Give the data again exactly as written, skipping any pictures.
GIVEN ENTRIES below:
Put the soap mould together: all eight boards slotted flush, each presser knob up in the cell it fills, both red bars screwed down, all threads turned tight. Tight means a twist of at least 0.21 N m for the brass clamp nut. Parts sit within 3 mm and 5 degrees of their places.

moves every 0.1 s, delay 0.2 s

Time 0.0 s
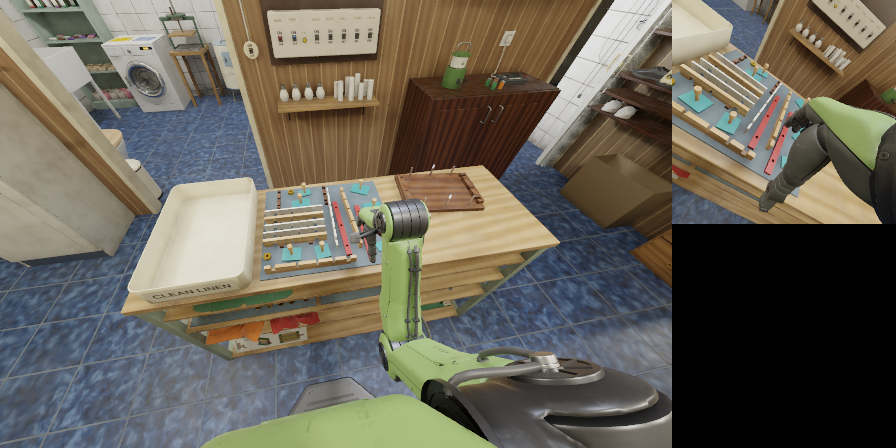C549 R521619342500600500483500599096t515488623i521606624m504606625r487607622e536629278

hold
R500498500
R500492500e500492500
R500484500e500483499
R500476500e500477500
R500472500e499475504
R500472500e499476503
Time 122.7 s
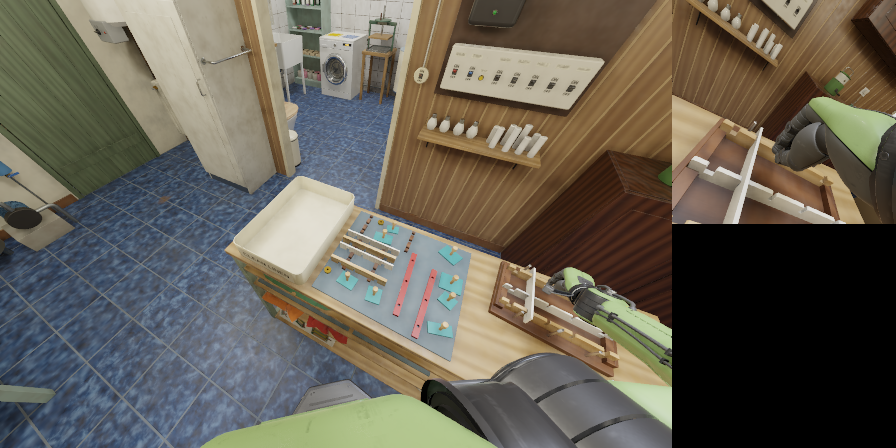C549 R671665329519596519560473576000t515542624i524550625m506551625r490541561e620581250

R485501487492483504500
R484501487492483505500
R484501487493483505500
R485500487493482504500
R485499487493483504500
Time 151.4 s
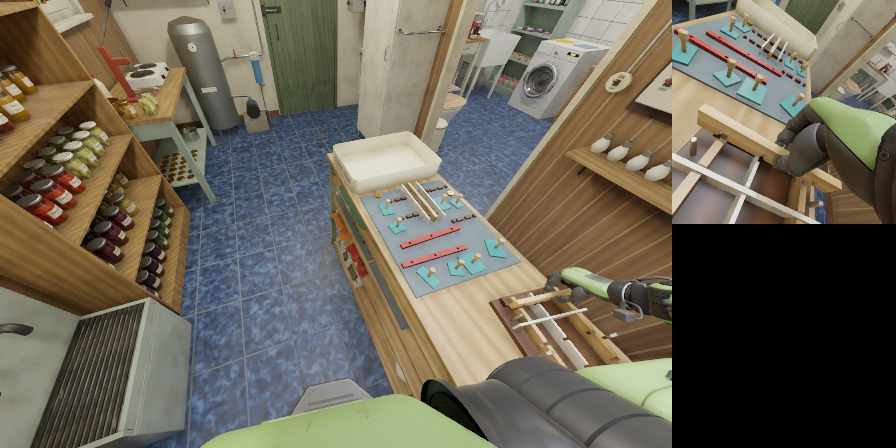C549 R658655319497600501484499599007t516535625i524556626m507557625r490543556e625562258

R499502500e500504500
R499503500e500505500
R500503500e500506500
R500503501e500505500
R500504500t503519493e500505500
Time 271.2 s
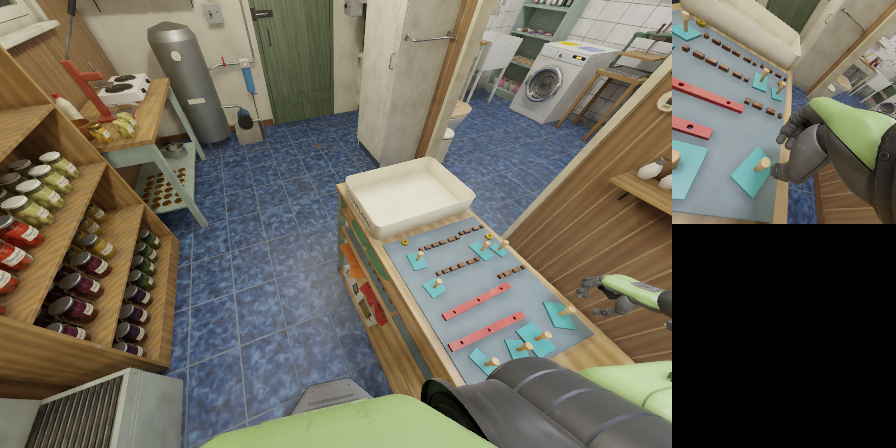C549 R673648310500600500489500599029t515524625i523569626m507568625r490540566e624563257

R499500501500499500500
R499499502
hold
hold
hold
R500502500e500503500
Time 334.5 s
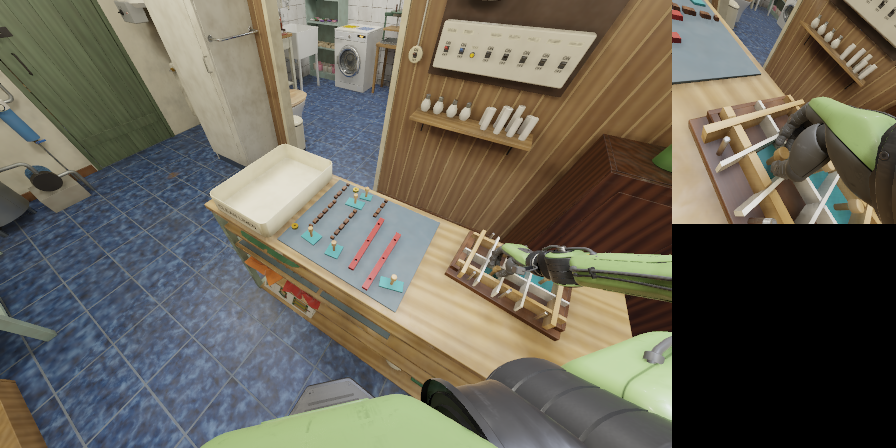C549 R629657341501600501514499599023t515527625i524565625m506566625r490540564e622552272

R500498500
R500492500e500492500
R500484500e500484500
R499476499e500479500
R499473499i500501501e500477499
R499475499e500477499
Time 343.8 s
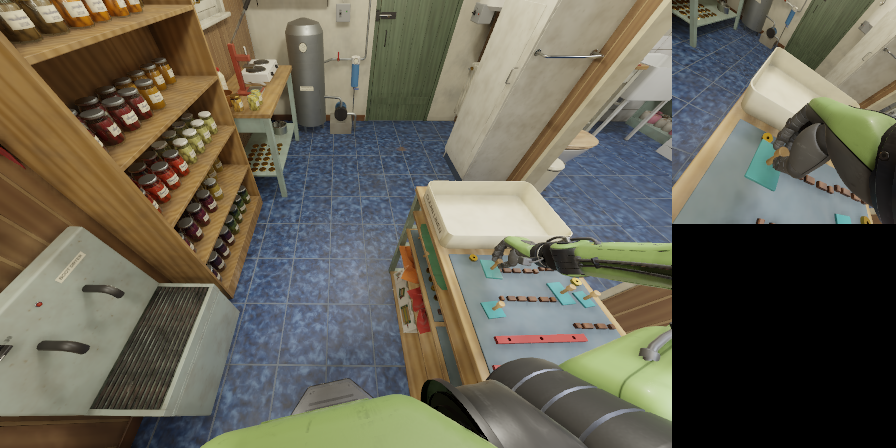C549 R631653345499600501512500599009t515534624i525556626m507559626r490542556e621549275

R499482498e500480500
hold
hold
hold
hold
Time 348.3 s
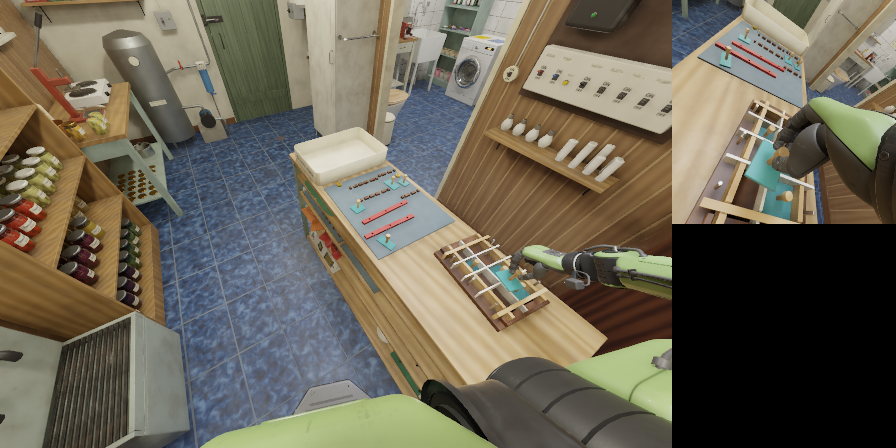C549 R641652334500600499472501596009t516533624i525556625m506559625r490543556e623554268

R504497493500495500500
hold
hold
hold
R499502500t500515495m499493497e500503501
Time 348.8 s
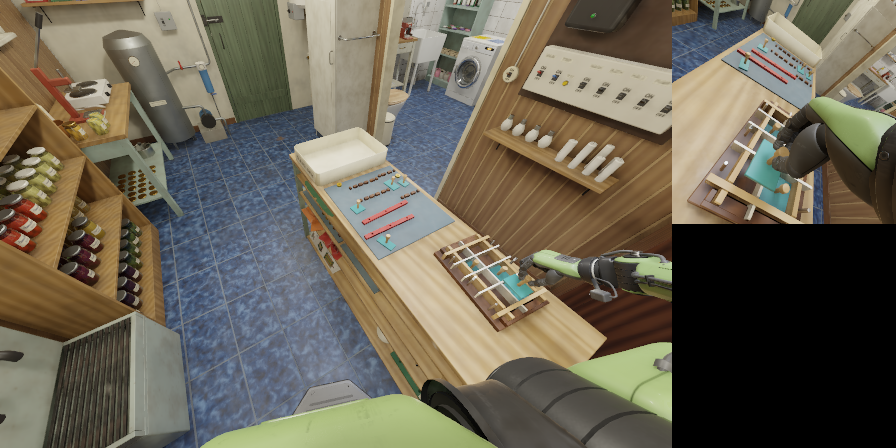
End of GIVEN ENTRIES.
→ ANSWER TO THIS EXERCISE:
Put the soap mould together: all eight boards slotted flush, each presser knob up in the cell it fills, both red bars screwed down, all threads turned tight. Tight means a twist of at least 0.21 N m for the brass clamp nut. Parts sit within 3 mm and 5 degrees of their places.

moves every 0.1 s, delay 0.2 s

Time 0.0 s
C549 R521619342500600500483500599096t515488623i521606624m504606625r487607622e536629278

hold
R500498500
R500492500e500492500
R500484500e500483499
R500476500e500477500
R500472500e499475504
R500472500e499476503
Time 122.7 s
C549 R671665329519596519560473576000t515542624i524550625m506551625r490541561e620581250

R485501487492483504500
R484501487492483505500
R484501487493483505500
R485500487493482504500
R485499487493483504500
Time 151.4 s
C549 R658655319497600501484499599007t516535625i524556626m507557625r490543556e625562258

R499502500e500504500
R499503500e500505500
R500503500e500506500
R500503501e500505500
R500504500t503519493e500505500
Time 271.2 s
C549 R673648310500600500489500599029t515524625i523569626m507568625r490540566e624563257

R499500501500499500500
R499499502
hold
hold
hold
R500502500e500503500
Time 334.5 s
C549 R629657341501600501514499599023t515527625i524565625m506566625r490540564e622552272

R500498500
R500492500e500492500
R500484500e500484500
R499476499e500479500
R499473499i500501501e500477499
R499475499e500477499
Time 343.8 s
C549 R631653345499600501512500599009t515534624i525556626m507559626r490542556e621549275

R499482498e500480500
hold
hold
hold
hold
Time 348.3 s
C549 R641652334500600499472501596009t516533624i525556625m506559625r490543556e623554268

R504497493500495500500
hold
hold
hold
R499502500t500515495m499493497e500503501
Time 348.8 s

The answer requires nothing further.